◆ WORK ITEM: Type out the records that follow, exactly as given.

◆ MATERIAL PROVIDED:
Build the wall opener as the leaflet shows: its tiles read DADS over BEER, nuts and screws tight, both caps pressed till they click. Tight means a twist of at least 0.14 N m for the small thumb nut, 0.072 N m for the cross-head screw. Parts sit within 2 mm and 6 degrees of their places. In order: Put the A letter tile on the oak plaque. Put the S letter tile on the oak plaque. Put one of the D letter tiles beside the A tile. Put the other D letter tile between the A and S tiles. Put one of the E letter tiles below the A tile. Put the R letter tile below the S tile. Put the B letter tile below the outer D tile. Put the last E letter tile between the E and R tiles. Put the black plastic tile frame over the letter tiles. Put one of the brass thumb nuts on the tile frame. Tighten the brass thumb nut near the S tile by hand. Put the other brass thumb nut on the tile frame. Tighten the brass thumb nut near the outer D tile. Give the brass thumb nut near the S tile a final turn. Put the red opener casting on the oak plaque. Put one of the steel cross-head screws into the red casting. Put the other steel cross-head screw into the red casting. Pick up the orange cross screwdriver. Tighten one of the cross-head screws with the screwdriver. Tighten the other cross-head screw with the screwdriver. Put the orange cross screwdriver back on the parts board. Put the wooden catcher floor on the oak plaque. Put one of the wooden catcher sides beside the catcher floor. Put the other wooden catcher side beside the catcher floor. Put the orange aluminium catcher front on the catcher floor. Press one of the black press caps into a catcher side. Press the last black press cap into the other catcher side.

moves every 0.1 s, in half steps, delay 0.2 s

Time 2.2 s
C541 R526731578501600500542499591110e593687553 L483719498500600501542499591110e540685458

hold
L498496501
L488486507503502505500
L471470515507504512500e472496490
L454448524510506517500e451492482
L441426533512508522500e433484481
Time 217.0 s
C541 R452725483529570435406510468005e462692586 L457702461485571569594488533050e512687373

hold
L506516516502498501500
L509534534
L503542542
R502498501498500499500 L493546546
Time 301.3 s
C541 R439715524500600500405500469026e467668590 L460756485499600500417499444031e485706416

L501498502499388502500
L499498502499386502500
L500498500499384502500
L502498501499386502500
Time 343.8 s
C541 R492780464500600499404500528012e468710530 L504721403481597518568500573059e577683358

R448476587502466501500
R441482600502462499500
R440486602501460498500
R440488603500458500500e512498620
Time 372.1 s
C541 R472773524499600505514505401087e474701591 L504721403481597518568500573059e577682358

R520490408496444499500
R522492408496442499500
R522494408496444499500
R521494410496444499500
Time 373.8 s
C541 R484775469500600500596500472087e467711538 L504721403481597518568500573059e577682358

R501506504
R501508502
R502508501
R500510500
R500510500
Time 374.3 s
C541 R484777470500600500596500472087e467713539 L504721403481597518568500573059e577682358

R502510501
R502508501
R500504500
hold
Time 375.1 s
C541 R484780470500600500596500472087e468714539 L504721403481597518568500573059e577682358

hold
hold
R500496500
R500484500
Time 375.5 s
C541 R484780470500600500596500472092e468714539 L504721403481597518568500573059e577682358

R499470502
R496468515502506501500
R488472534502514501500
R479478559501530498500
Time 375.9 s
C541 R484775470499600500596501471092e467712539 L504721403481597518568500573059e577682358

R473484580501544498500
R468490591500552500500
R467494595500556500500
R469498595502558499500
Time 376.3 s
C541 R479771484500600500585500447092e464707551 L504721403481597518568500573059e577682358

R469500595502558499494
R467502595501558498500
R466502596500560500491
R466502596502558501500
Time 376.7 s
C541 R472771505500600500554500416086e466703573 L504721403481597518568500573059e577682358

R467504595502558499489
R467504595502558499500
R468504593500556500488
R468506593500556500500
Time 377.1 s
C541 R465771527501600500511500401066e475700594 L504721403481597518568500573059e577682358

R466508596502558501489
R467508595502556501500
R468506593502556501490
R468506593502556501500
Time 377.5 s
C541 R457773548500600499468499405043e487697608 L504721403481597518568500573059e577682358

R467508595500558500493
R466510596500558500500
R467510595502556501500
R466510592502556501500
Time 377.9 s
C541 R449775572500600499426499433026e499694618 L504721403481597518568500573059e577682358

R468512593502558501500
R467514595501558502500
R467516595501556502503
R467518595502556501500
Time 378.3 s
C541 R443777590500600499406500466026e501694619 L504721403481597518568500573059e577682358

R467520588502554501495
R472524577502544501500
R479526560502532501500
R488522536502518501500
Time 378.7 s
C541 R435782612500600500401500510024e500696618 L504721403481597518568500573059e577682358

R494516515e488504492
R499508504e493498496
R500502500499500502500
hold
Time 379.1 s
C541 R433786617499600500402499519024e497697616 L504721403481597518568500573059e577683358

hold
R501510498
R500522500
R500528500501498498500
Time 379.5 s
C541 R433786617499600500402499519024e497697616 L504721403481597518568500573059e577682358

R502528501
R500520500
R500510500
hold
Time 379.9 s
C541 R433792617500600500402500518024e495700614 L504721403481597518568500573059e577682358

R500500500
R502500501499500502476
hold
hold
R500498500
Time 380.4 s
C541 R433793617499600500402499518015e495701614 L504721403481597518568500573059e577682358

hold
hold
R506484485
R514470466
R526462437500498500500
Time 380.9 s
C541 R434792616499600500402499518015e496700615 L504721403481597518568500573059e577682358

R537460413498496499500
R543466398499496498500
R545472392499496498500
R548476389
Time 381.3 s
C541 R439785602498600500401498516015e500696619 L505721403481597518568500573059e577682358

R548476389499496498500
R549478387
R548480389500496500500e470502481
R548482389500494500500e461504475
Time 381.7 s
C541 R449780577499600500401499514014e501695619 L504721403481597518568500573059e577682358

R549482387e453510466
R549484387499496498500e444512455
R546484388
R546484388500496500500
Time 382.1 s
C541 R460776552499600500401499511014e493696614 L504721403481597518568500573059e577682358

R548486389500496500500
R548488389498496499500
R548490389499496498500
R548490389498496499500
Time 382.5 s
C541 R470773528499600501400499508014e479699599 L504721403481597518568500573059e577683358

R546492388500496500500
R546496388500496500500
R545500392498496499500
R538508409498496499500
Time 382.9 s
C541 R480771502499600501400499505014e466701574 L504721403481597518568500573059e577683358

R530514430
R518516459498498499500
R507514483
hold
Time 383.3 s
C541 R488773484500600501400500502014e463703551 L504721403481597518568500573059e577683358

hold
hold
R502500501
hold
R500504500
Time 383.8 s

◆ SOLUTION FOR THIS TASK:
Build the wall opener as the leaflet shows: its tiles read DADS over BEER, nuts and screws tight, both caps pressed till they click. Tight means a twist of at least 0.14 N m for the small thumb nut, 0.072 N m for the cross-head screw. Parts sit within 2 mm and 6 degrees of their places. In order: Put the A letter tile on the oak plaque. Put the S letter tile on the oak plaque. Put one of the D letter tiles beside the A tile. Put the other D letter tile between the A and S tiles. Put one of the E letter tiles below the A tile. Put the R letter tile below the S tile. Put the B letter tile below the outer D tile. Put the last E letter tile between the E and R tiles. Put the black plastic tile frame over the letter tiles. Put one of the brass thumb nuts on the tile frame. Tighten the brass thumb nut near the S tile by hand. Put the other brass thumb nut on the tile frame. Tighten the brass thumb nut near the outer D tile. Give the brass thumb nut near the S tile a final turn. Put the red opener casting on the oak plaque. Put one of the steel cross-head screws into the red casting. Put the other steel cross-head screw into the red casting. Pick up the orange cross screwdriver. Tighten one of the cross-head screws with the screwdriver. Tighten the other cross-head screw with the screwdriver. Put the orange cross screwdriver back on the parts board. Put the wooden catcher floor on the oak plaque. Put one of the wooden catcher sides beside the catcher floor. Put the other wooden catcher side beside the catcher floor. Put the orange aluminium catcher front on the catcher floor. Press one of the black press caps into a catcher side. Press the last black press cap into the other catcher side.

moves every 0.1 s, in half steps, delay 0.2 s

Time 2.2 s
C541 R526731578501600500542499591110e593687553 L483719498500600501542499591110e540685458

hold
L498496501
L488486507503502505500
L471470515507504512500e472496490
L454448524510506517500e451492482
L441426533512508522500e433484481
Time 217.0 s
C541 R452725483529570435406510468005e462692586 L457702461485571569594488533050e512687373

hold
L506516516502498501500
L509534534
L503542542
R502498501498500499500 L493546546
Time 301.3 s
C541 R439715524500600500405500469026e467668590 L460756485499600500417499444031e485706416

L501498502499388502500
L499498502499386502500
L500498500499384502500
L502498501499386502500
Time 343.8 s
C541 R492780464500600499404500528012e468710530 L504721403481597518568500573059e577683358

R448476587502466501500
R441482600502462499500
R440486602501460498500
R440488603500458500500e512498620
Time 372.1 s
C541 R472773524499600505514505401087e474701591 L504721403481597518568500573059e577682358

R520490408496444499500
R522492408496442499500
R522494408496444499500
R521494410496444499500
Time 373.8 s
C541 R484775469500600500596500472087e467711538 L504721403481597518568500573059e577682358

R501506504
R501508502
R502508501
R500510500
R500510500
Time 374.3 s
C541 R484777470500600500596500472087e467713539 L504721403481597518568500573059e577682358

R502510501
R502508501
R500504500
hold
Time 375.1 s
C541 R484780470500600500596500472087e468714539 L504721403481597518568500573059e577682358

hold
hold
R500496500
R500484500
Time 375.5 s
C541 R484780470500600500596500472092e468714539 L504721403481597518568500573059e577682358

R499470502
R496468515502506501500
R488472534502514501500
R479478559501530498500
Time 375.9 s
C541 R484775470499600500596501471092e467712539 L504721403481597518568500573059e577682358

R473484580501544498500
R468490591500552500500
R467494595500556500500
R469498595502558499500
Time 376.3 s
C541 R479771484500600500585500447092e464707551 L504721403481597518568500573059e577682358

R469500595502558499494
R467502595501558498500
R466502596500560500491
R466502596502558501500
Time 376.7 s
C541 R472771505500600500554500416086e466703573 L504721403481597518568500573059e577682358

R467504595502558499489
R467504595502558499500
R468504593500556500488
R468506593500556500500
Time 377.1 s
C541 R465771527501600500511500401066e475700594 L504721403481597518568500573059e577682358

R466508596502558501489
R467508595502556501500
R468506593502556501490
R468506593502556501500
Time 377.5 s
C541 R457773548500600499468499405043e487697608 L504721403481597518568500573059e577682358

R467508595500558500493
R466510596500558500500
R467510595502556501500
R466510592502556501500
Time 377.9 s
C541 R449775572500600499426499433026e499694618 L504721403481597518568500573059e577682358

R468512593502558501500
R467514595501558502500
R467516595501556502503
R467518595502556501500
Time 378.3 s
C541 R443777590500600499406500466026e501694619 L504721403481597518568500573059e577682358

R467520588502554501495
R472524577502544501500
R479526560502532501500
R488522536502518501500
Time 378.7 s
C541 R435782612500600500401500510024e500696618 L504721403481597518568500573059e577682358

R494516515e488504492
R499508504e493498496
R500502500499500502500
hold
Time 379.1 s
C541 R433786617499600500402499519024e497697616 L504721403481597518568500573059e577683358

hold
R501510498
R500522500
R500528500501498498500
Time 379.5 s
C541 R433786617499600500402499519024e497697616 L504721403481597518568500573059e577682358

R502528501
R500520500
R500510500
hold
Time 379.9 s
C541 R433792617500600500402500518024e495700614 L504721403481597518568500573059e577682358

R500500500
R502500501499500502476
hold
hold
R500498500
Time 380.4 s
C541 R433793617499600500402499518015e495701614 L504721403481597518568500573059e577682358

hold
hold
R506484485
R514470466
R526462437500498500500
Time 380.9 s
C541 R434792616499600500402499518015e496700615 L504721403481597518568500573059e577682358

R537460413498496499500
R543466398499496498500
R545472392499496498500
R548476389
Time 381.3 s
C541 R439785602498600500401498516015e500696619 L505721403481597518568500573059e577682358

R548476389499496498500
R549478387
R548480389500496500500e470502481
R548482389500494500500e461504475
Time 381.7 s
C541 R449780577499600500401499514014e501695619 L504721403481597518568500573059e577682358

R549482387e453510466
R549484387499496498500e444512455
R546484388
R546484388500496500500
Time 382.1 s
C541 R460776552499600500401499511014e493696614 L504721403481597518568500573059e577682358

R548486389500496500500
R548488389498496499500
R548490389499496498500
R548490389498496499500
Time 382.5 s
C541 R470773528499600501400499508014e479699599 L504721403481597518568500573059e577683358

R546492388500496500500
R546496388500496500500
R545500392498496499500
R538508409498496499500
Time 382.9 s
C541 R480771502499600501400499505014e466701574 L504721403481597518568500573059e577683358

R530514430
R518516459498498499500
R507514483
hold
Time 383.3 s
C541 R488773484500600501400500502014e463703551 L504721403481597518568500573059e577683358

hold
hold
R502500501
hold
R500504500
Time 383.8 s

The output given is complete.